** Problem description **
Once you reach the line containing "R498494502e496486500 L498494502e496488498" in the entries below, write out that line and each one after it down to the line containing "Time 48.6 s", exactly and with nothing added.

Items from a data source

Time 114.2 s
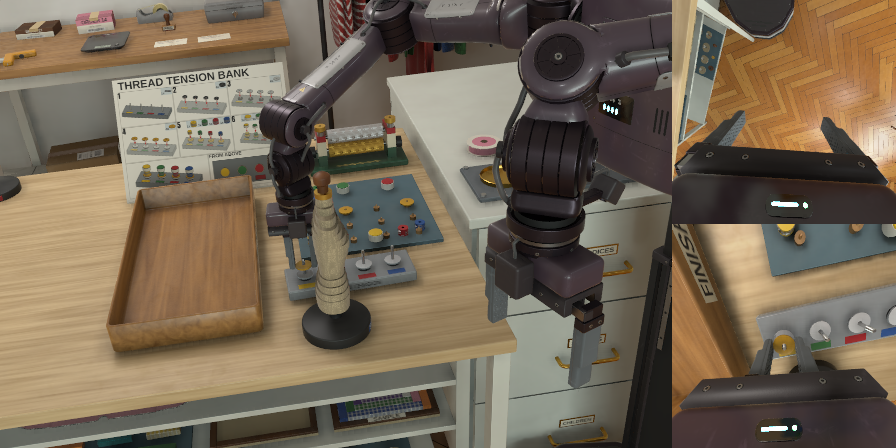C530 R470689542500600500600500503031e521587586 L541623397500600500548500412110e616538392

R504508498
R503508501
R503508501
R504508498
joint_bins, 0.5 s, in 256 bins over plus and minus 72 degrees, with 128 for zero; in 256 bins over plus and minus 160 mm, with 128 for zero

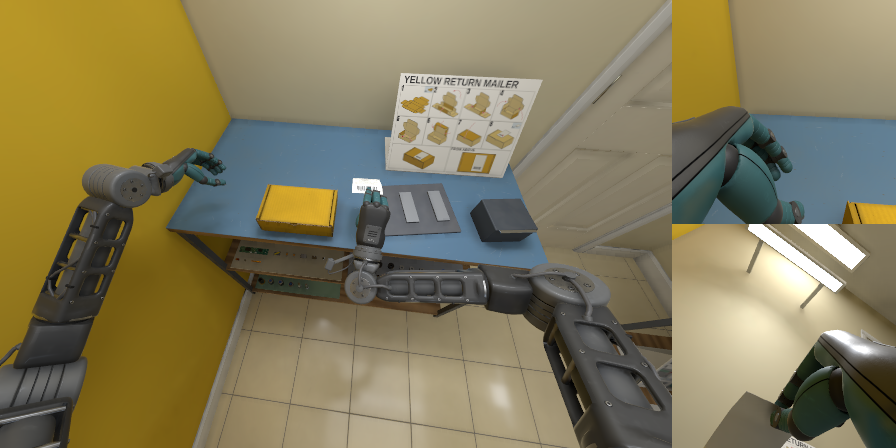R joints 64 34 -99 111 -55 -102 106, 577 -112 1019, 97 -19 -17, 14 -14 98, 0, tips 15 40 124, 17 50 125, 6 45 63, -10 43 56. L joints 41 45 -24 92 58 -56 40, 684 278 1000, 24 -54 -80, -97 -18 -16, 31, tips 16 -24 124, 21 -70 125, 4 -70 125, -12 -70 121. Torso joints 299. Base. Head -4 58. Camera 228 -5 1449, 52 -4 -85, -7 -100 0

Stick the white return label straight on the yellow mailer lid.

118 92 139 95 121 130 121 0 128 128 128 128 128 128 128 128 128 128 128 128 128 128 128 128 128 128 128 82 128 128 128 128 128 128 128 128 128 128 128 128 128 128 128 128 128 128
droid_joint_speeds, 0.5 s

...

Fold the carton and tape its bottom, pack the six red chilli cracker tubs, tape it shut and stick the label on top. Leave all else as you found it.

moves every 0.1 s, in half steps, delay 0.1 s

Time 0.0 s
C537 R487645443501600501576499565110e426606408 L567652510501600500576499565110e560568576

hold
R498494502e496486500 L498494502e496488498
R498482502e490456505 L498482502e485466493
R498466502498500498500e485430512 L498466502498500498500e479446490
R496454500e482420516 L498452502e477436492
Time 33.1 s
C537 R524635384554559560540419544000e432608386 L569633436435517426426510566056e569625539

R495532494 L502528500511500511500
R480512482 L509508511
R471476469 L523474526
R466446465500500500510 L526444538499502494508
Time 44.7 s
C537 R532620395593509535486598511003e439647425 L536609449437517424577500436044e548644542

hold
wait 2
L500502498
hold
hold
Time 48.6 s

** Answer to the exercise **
R498494502e496486500 L498494502e496488498
R498482502e490456505 L498482502e485466493
R498466502498500498500e485430512 L498466502498500498500e479446490
R496454500e482420516 L498452502e477436492
Time 33.1 s
C537 R524635384554559560540419544000e432608386 L569633436435517426426510566056e569625539

R495532494 L502528500511500511500
R480512482 L509508511
R471476469 L523474526
R466446465500500500510 L526444538499502494508
Time 44.7 s
C537 R532620395593509535486598511003e439647425 L536609449437517424577500436044e548644542

hold
wait 2
L500502498
hold
hold
Time 48.6 s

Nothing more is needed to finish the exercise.